Iterative validation framework using importance sampling to generate challenging scenarios, retrain agents, and improve robustness. Iterative validation: discover failure modes, generate challenging training scenarios, retrain, and re-evaluate (Arief et al., IEEE RA-L, 2024).

Runtime Monitoring. Verification and validation before deployment isn’t enough. You also need monitoring during deployment. Runtime anomaly detection uses foundation model embeddings to quickly flag when the system encounters something outside its ODD. If the anomaly is consequential, the system triggers a fallback strategy (slow down, hand off to a human, switch to a safe backup policy).

Runtime monitoring architecture: foundation model embeddings detect anomalies and trigger appropriate fallback strategies. Runtime monitoring: detect anomalies in real time using foundation model embeddings, then trigger appropriate fallback strategies (Sinha et al., arXiv, 2024).

Why ISE?

The talk closed with a framing that should resonate with ISE students. AI safety V&V is fundamentally an optimization, statistics, and systems thinking problem.

Optimization powers stress testing (finding worst-case scenarios) and adversarial robustness (solving min-max problems over input perturbations). Statistics drives sample-efficient evaluation (importance sampling, rare-event estimation). Systems thinking connects the pieces. A verified perception model inside an unverified planning pipeline doesn’t give you a verified autonomous vehicle.

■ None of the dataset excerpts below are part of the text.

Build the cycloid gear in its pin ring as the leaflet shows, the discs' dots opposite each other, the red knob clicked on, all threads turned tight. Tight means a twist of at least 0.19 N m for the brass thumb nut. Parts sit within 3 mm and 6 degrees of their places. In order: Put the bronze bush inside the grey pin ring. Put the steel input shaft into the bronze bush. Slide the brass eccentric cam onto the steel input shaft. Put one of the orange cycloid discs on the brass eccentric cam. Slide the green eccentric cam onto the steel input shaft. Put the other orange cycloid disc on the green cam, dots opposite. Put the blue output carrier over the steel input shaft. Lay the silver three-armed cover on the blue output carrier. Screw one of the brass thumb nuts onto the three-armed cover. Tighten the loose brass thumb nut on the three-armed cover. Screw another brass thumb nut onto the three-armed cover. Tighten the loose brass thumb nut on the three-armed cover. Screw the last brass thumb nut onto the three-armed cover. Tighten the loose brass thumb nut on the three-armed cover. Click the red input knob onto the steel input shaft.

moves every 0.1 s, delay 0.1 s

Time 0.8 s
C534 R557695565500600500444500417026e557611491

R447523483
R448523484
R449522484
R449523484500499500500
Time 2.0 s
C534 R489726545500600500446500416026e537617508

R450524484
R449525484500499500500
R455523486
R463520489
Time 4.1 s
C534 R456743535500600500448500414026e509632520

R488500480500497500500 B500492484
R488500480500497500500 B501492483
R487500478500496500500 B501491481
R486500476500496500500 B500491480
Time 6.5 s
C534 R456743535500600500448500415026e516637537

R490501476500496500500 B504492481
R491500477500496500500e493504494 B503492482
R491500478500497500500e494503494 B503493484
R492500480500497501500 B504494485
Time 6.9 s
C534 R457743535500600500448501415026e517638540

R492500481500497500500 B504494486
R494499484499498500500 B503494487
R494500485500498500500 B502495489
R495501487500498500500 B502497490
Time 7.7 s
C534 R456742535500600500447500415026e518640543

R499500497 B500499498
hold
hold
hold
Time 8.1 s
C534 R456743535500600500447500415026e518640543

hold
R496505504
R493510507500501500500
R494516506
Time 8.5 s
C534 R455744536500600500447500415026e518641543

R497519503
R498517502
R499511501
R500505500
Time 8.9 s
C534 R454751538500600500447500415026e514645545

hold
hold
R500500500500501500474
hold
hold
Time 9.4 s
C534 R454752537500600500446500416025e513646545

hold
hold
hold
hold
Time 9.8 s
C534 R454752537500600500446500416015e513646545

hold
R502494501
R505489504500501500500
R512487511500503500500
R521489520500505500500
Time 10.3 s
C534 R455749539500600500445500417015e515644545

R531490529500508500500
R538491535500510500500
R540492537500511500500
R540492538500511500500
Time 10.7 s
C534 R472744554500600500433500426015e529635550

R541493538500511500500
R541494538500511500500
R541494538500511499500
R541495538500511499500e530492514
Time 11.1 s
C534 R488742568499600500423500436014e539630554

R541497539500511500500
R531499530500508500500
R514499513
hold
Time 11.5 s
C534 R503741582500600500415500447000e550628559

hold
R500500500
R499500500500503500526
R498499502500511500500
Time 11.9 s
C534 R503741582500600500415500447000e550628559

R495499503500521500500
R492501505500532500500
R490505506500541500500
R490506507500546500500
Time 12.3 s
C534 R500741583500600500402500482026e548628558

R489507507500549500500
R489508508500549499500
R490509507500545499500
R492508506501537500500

Global safety standards like ISO 26262, UL 4600, and SAE J3018 are rapidly updating to accommodate AI systems. The tools of ISE (mathematical optimization, statistical inference, systems design) are not merely relevant to this field. They are the field’s core methods, applied at a new scale.

Takeaways

AI safety risks stem from ML brittleness and adversarial vulnerabilities. Evaluation at safety-critical scales requires far more samples than most people realize, distributed across a diverse set of operating conditions. Global standards are catching up, and ISE has the right toolkit (optimization, statistics, and systems thinking) to shape how we build AI systems worthy of trust.

Slides

Download Slides (PDF) Open Full Screen

References

R. Geirhos et al. “Shortcut Learning in Deep Neural Networks.” Nature Machine Intelligence, 2020.
R. Geirhos et al. “ImageNet-trained CNNs Are Biased Towards Texture.” arXiv:1811.12231, 2018.
P.W. Koh et al. “WILDS: A Benchmark of In-the-Wild Distribution Shifts.” ICML, 2021.
I.J. Goodfellow, J. Shlens, C. Szegedy. “Explaining and Harnessing Adversarial Examples.” arXiv:1412.6572, 2014.
K. Eykholt et al. “Robust Physical-World Attacks on Deep Learning Visual Classification.” CVPR, 2018.
A. Athalye et al. “Synthesizing Robust Adversarial Examples.” ICML, 2018.
A. Corso et al. “Adaptive Stress Testing with Reward Augmentation for Autonomous Vehicle Validation.” IEEE ITSC, 2019.
M. Arief et al. “Importance Sampling-Guided Meta-Training for Intelligent Agents in Highly Interactive Environments.” IEEE RA-L, 2024.
R. Sinha et al. “Real-Time Anomaly Detection and Reactive Planning with Large Language Models.” arXiv:2407.08735, 2024.